I was going to use August is a Bust because bust can mean over, but I didn't want you all to feel like the whole month of August was just a failure because that's not really true and *gasp*.....
(Had terrible insomnia last night after two nights of pretty bad insomnia so I'm right on the edge of manic right now. As if you couldn't already tell. Just a warning to buckle up because this could be a really jangly blog.)
Okay, so anyway.
August is done, man.
Feels kind of funny to be checking in on goals after writing my yearly intentions birthday blog that I was just going to do things instead of track them. But I still have the balance of 2023 to get through and check off those goals before entering my year of being.

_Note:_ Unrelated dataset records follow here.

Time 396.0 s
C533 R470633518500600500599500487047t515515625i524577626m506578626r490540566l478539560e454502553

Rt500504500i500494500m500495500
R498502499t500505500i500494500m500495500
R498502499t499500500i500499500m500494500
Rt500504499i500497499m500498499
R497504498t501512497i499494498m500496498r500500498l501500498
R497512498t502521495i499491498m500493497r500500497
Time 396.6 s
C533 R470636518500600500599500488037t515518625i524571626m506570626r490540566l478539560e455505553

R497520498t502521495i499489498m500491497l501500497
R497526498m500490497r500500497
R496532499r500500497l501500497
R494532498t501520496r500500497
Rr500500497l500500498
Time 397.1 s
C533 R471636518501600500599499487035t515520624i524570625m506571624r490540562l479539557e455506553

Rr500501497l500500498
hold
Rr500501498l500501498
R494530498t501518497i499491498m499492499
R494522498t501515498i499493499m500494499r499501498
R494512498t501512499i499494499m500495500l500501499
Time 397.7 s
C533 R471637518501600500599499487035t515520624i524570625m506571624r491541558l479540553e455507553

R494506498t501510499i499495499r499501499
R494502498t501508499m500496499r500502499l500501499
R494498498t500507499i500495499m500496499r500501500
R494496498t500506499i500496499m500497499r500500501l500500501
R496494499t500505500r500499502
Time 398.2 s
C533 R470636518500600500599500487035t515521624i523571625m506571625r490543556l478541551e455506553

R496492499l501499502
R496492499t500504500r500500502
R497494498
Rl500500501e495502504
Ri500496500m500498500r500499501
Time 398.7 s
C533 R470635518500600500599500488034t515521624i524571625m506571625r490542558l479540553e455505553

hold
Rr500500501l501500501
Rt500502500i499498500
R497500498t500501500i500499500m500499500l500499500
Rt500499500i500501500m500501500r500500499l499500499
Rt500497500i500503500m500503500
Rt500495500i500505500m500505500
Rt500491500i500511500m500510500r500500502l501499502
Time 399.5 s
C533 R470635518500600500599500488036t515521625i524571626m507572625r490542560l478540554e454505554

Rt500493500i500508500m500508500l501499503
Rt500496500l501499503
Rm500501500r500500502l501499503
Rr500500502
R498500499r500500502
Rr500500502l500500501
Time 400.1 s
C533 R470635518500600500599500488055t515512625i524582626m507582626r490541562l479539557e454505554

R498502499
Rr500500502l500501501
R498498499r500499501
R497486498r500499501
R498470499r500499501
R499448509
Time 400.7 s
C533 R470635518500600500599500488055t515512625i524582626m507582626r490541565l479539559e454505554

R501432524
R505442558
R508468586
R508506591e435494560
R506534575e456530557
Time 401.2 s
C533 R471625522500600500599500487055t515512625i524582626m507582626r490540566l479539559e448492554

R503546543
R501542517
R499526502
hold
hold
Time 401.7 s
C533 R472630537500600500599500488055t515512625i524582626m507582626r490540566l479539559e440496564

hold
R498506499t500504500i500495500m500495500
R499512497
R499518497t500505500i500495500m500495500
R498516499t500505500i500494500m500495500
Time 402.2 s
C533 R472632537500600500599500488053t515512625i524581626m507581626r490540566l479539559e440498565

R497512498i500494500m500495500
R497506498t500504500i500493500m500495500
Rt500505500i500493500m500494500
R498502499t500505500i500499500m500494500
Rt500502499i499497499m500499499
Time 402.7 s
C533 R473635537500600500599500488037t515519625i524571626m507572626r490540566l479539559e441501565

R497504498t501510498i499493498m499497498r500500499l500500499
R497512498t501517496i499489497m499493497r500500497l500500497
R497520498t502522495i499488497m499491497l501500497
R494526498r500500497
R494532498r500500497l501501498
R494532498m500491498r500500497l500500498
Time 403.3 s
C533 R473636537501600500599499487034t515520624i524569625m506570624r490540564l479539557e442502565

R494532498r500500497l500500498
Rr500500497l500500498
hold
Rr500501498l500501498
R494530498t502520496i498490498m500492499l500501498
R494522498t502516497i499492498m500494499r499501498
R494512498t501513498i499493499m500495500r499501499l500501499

Reading: For the memoir/bio I actually ended up with two because the Fantastic Stranglings pick was a series of personal essays too. So I read Pageboy by Elliot Page and Congratulations, the Best is Over! by R. Eric Thomas. I enjoyed the Elliot Page book. It was interesting because I often check reviews after I finish a book to see what other people thought about it and there were a lot of people who thought he didn't really reveal anything. He didn't get personal. Hunh...I mean, he talked about how he felt growing up, he talked about his early years in the Canadian arts industry and then in Hollywood and how disconnected he felt from the Pretty Princess they kept trying to mold him into. He talked about the number of times people tried to get him to dress differently, or act differently. He talked about his parents. He talked about his childhood. He talked about relationships and coming out first as a lesbian then later as trans and what those experiences were like, how they differed from each other in people's reactions and support. He talked about a lot. What he didn't talk about was if he was getting bottom surgery or not. So my guess is basically what these people wanted was more detail about his privates. Which, they are called privates for a reason.
The R. Eric Thomas book was interesting in a different way. It was a Fantastic Stranglings book so it was an automatic read for me as part of my yearly goals. I read the first couple and was like, wait, I think I "know" this guy. Looked up his name on Goodreads and saw that I had read his first book. And only gave it three stars. It was just okay for me. I didn't connect with him that much and I didn't find them as funny as other people did. I would never have picked up the second book if it hadn't been a Stranglings choice. And...that would have been fine. I still don't really connect with him or find him all that funny. Though this book wasn't marketed as humorous (I don't think) so maybe they've stopped pushing that angle.
I wrote about the self help already, enjoyed it, not really all that much of a self help book. Still counts.
As far as numbers go my goal for 2023 was 60 books and I finished my 60th book on Tuesday. Since I still have the three monthly musts for the balance of the year I think I'll go in and adjust my goal to 72, which would then put me 13 books ahead of schedule.
Writing went well. Hit my numbers for the month even with the travel at the beginning. I'm not sure I'm going back to the long story I started back in January for my exchanges with Dana. At least for a few weeks I think it's going to be quick hit prompted writing there. Probably the same for here. Though spooky season is upon us and that's normally a pretty fertile time for me. For some reason people hanging up skeletons and wearing all black is inspirational. I'm ahead by 25 nonfiction pieces and 2 fiction (plus a few banked and that whole long incomplete story as well). I think I'll actually hit that stretch goal, but I'm still not 100% positive because there is a lot of year left to hit a wall.
How optimistic!
Still not drinking. Don't know how long that will stick, but for now it's working for me.
Almost completely tapered off of the HRT still debating on if I start the new regimen or not.
Facebook slid right back into too much by the end of the month. Need to figure out how to balance that out as enough but not too much. You all are just too interesting and great time wasters.
Workouts were good not great. Had some scheduling issues so nothing drastic, just some skips here and there. Trying to get the right cardio/weights balance there as well. Thinking about joining a gym again, there are a couple of machines I just dearly miss and haven't been able to replicate easily with home workouts. Always a bit weird to me that somewhere along the line I turned into the sort of person who has favorite gym equipment.
I would be setting September mini goals here, but instead it will just be tracking the reading and writing to maintain those 2023 numbers but not adding anything else. The self help book is Deep Work, and funny aside on this one. I read a post the other that made me just laugh and shake my head in that smash the fucking patriarchy way... Books geared toward women improving themselves are published as self help books. Books geared toward men improving themselves are marketed as business books. And yes, you can argue that business books (like Deep Work) aren't just for men, and books about being more emotionally present aren't just for women, but the covers, the blurbs, the authors all say otherwise. Good thing I'm gender fluid in my reading.
The memoir is The Many Lives of Mama Love: A Memoir of Lying, Stealing, Writing and Healing. A few chapters in and it's already a bit rough. But stories about addiction usually are.
The Fantastic Strangling book I can't remember the title of, but it won't be released for a bit, and it's on all of the "most anticipated Fall books" lists, so we will see if I can get it from the library in time to read for September.
September is looking to be busy otherwise, end of the soccer season, beginning of hockey and college football and a few musicals and plays in there as well. Roll on Fall!